Currently available semi-autonomous systems only provide a unique TOR independently of the reason and context that triggered it. Previous studies have advanced the possibility of a take-over assistant [41], but the TOR design is limited to user preferences and not the root cause of the disengagement. In contrast, the proposed AI-Companion would monitor different contextual factors highlighted by the literature to adapt the TOR modalities, in order to optimize both the take-over quality and rapidity. These factors are the psychophysiological state of the driver [22] and the environment, both inside [2] and outside [18] the car.

The psychophysiological state of the driver is a key input for our approach. Such a state is encoded into a prior Machine Learning model. The goal of this model is to allow adapting and individualizing in real time the driver-car interaction to the driver’s current state and fitness to drive. To do so, several physiological signals such as electrocardiogram, electrodermal activity and respiration are investigated. In particular, the model classifies the driver’s condition regarding four driver states: alertness, attention, affective state and situational awareness. The outcomes of this model are then combined to create a global indicator of the driver’s psychophysiological state. The AI-Companion uses such indicator for adapting its interaction with the driver.

The proposed AI-Companion will be used at different levels of attention [5] with a particular focus on peripheral interaction to support driver’s supervision and SA. As a future step, we plan to develop a multimodal and full-body interaction model combining haptic, visual and vocal interaction. According to the driver’s state (stressed, tired, etc.), it will be possible to vary the level of information to be transmitted as well as the type and number of modalities to be used in the interaction with the driver.

2 Related Work

2.1 Companions in Car

Researchers have already studied the effects on the driver of having an e-companion in the car, for example to raise trust in the autonomous systems [43] or personalize the TOR [41]. Kugurakova [23] showed that an anthropomorphic artificial social agent with simulated emotions was indeed possible. Lugano [26] has realized a review of virtual assistants in self-driving cars, showing that the idea of an e-companion is getting more attention in the industry as well.

Despite growing interest in the industry as well as in the scientific community, there was no study about an AI-Companion in the car designed to manage TOR and raise SA, at the extent of our knowledge.

2.2 TOR Modalities

In the last few years, take-over and TOR have been vastly studied. TOR modalities were shown to have an impact on take-over, opening the way to research on specific modalities and combinations of them. Especially, three categories of modalities were identified and studied intensively:

  • Visual: shown as the most ineffective modality when used alone [33], it is still a primary and instinctive ways to convey the TOR. Most systems on the market use the visual modality by default to convey information to the driver, usually not requiring urgent action from the driver. In case of more urgent situation, visual warnings come usually with an auditory warning. This is corroborated by [33], who showed that the perception of urgency was greater in multimodal warnings. Visual information can be provided to the driver in a range of ways from a simple logo, to a more articulated message or a combination of them.

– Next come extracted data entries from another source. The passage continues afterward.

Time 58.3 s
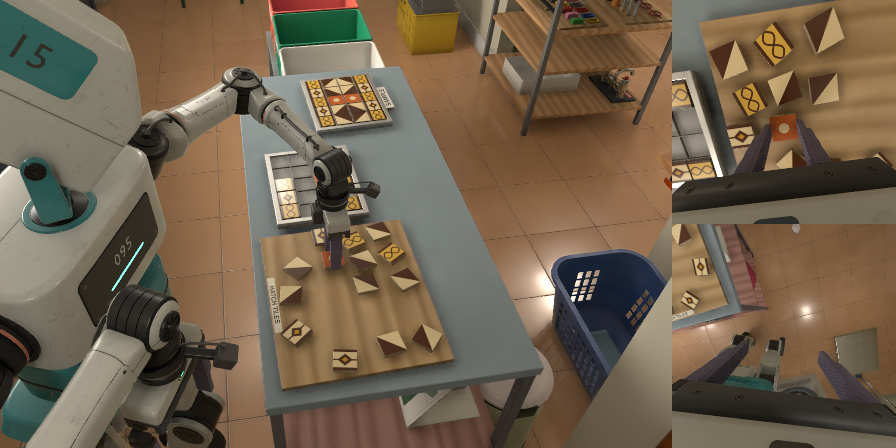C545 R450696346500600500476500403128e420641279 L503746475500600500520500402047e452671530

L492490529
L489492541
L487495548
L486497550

  • Auditory: as the visual modality, auditory signals are greatly used in existing systems, making the visual modality a familiar modality to the driver. Different visual TOR were studied, from different abstracts sounds to speech alerts.

  • Haptic: less used modality in available cars models, haptic modality is greatly studied to convey information to the driver. It can range from many different settings of haptic seats [31] to shape-changing steering wheels [8].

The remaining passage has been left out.